惡性潛能未定之腎上腺皮質嗜酸細胞瘤案例報告
江長和1、張延驊1,2、黃志賢1,2
1臺北榮民總醫院 泌尿部
2國立陽明交通大學醫學院泌尿學科 書田泌尿科學研究中心
A Case Report: Oncocytic Adrenocortical Tumor of Uncertain Malignant Potential
Chang Ho Chiang1, Yen-Hwa Chang1,2, William J. Huang1,2
1 Department of Urology, Taipei Veterans General Hospital
2 Department of Urology, College of Medicine and Shu-Tien Urological Research Center, National Yang Ming Chiao Tung University, Taipei, Taiwan
Introduction:
Oncocytic tumors are rare neoplasms composed of epithelial cells with abundant acidophilic, granular cytoplasm. They had been reported in variable organs including kidneys, thyroid, parathyroid, salivary and pituitary glands, ovaries, and lungs. The incidence of oncocytic adrenocortical tumors of uncertain malignant potential is unknown because the disease is extremely rare with only few cases reported in the literature. Herein, we report a case of oncocytic adrenocortical tumor of uncertain malignant potential in a young female patient.
Case report:
A 39-year-old female had past medical history of anemia, hypothyroidism and asthma. She suffered from chronic intermittent abdominal pain and left flank pain for about 5 years and computed tomography (CT) scan in other hospital revealed a heterogeneous, faint enhancing mass lesion sized 10x7.7 cm at left supra-renal region with no enlarged lymphadenopathy in the whole abdomen.
She came to our out-patient clinic for second opinion. Lab data including blood, urine routine and blood biochemistry study were in normal range. Her adrenal hormone profiles (ACTH/cortisol, PRA/aldosterone, sex hormones, plasma catecholamine, 24 hours urine VMA/catecholamine), thyroid function profiles were all WNL. She then underwent transabdominal adrenalectomy under the impression of huge left adrenal non-functioning tumor with minimal (30 cc) blood loss and uneventful recovery.

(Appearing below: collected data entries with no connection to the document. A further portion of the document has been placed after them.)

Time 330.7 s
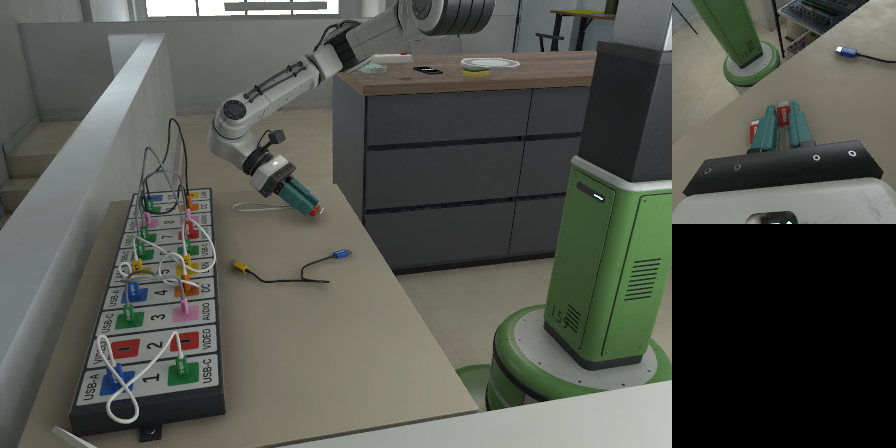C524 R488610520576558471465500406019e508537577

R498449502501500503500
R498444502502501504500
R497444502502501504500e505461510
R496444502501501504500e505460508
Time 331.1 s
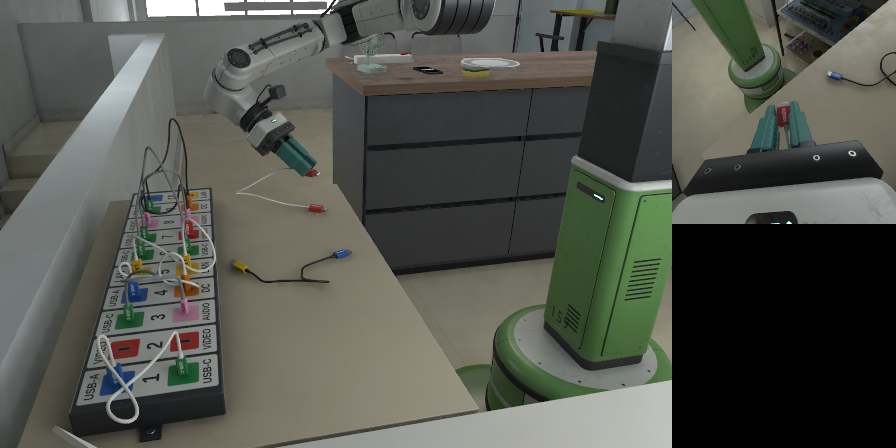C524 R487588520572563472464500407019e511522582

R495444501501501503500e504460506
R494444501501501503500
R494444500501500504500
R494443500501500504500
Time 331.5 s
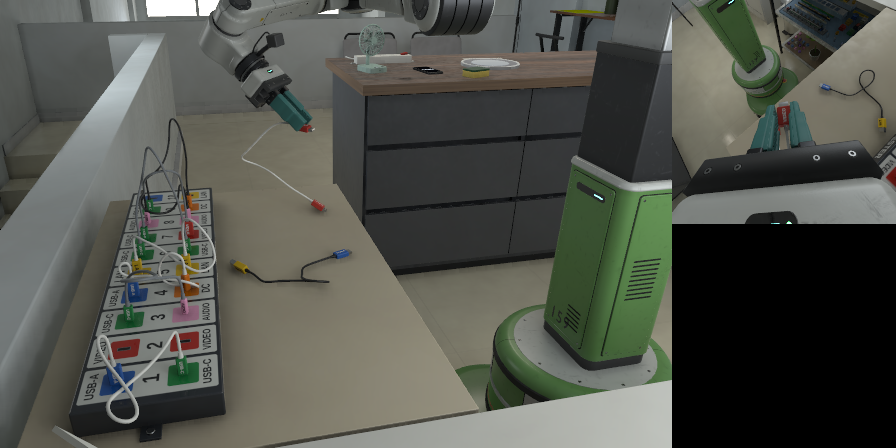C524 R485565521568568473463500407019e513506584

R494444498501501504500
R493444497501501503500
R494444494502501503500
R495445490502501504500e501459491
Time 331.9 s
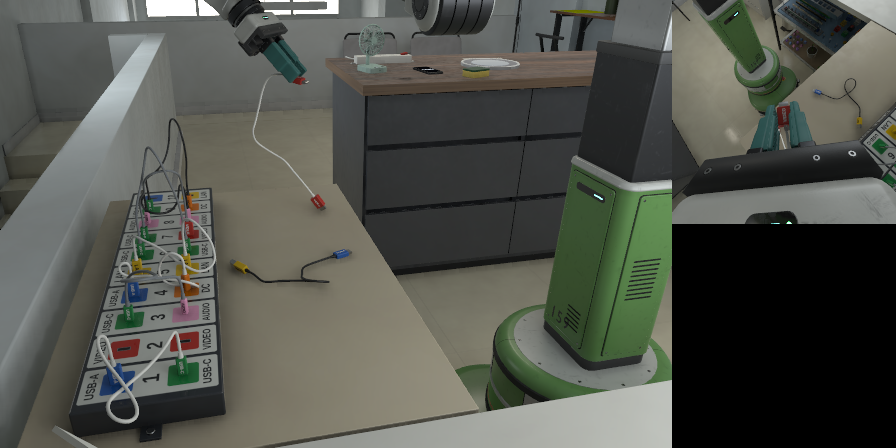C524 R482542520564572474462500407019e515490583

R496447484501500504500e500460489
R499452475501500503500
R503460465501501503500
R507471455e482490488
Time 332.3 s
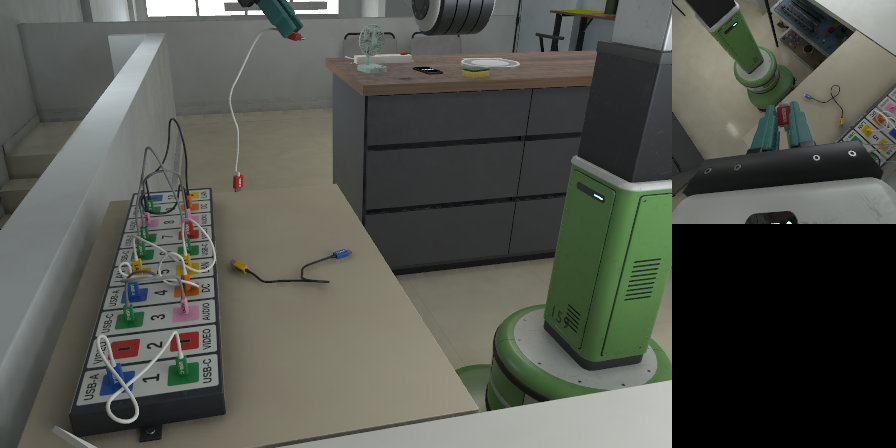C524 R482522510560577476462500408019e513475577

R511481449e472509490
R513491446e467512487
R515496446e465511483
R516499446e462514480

Grossly, a tumor 10.1 x 6.6 x 3.0 cm in size attaching to adrenal gland (measuring 5.2x1.7x1.6 cm). The tumor cut surface showed a solid dark red appearance with some brown mucinous component. Sections of the tumor revealed no venous or capsular invasion, no increase of mitosis rate nor atypical mitosis. Immunohistochemically, the tumor cells are immunoreactive for melan-A, while non-reactive for calretinin and inhibin A. Besides, staining for SDHB shows intact cytoplasmic expression and the Ki-67 labeling index is 3. Based on the diagnostic algorithm for oncocytic adrenocortical tumors which included three major criteria and four minor criteria, the tumor is classified as oncocytic adrenocortical tumor of uncertain malignant potential because of match to one of four minor criteria, large size (>100 mm) and/or high weight (>200 g).
The patient had an uneventful recovery and was discharged 6 days after surgery under stable condition. She was under regular follow-up including physical examination, biochemistry and imaging study (CT or abdominal ultrasound). There was no evidence of recurrence at five years after surgery.
Conclusion:
The incidence of oncocytic adrenocortical tumor of uncertain malignant potential is very low. Most cases are non-functioning and usually are detected incidentally. Since the definite diagnosis can only be made histopathologiclly and adrenalectomy is the mainstay of therapy. Little is known about the long-term outcome of oncocytic adrenocortical tumors. Our case has been followed up for five years with no evidence disease. Based on the case report, we recommend interval image follow up is mandatory for this rare adrenal tumor.